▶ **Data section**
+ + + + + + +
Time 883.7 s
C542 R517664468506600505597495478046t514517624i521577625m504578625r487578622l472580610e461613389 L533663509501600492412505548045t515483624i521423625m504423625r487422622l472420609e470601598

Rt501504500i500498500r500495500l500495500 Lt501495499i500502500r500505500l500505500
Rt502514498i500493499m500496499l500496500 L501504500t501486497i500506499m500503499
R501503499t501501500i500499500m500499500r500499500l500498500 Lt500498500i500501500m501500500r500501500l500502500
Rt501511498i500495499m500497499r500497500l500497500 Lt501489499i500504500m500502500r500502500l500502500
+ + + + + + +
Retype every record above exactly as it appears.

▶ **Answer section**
Time 883.7 s
C542 R517664468506600505597495478046t514517624i521577625m504578625r487578622l472580610e461613389 L533663509501600492412505548045t515483624i521423625m504423625r487422622l472420609e470601598

Rt501504500i500498500r500495500l500495500 Lt501495499i500502500r500505500l500505500
Rt502514498i500493499m500496499l500496500 L501504500t501486497i500506499m500503499
R501503499t501501500i500499500m500499500r500499500l500498500 Lt500498500i500501500m501500500r500501500l500502500
Rt501511498i500495499m500497499r500497500l500497500 Lt501489499i500504500m500502500r500502500l500502500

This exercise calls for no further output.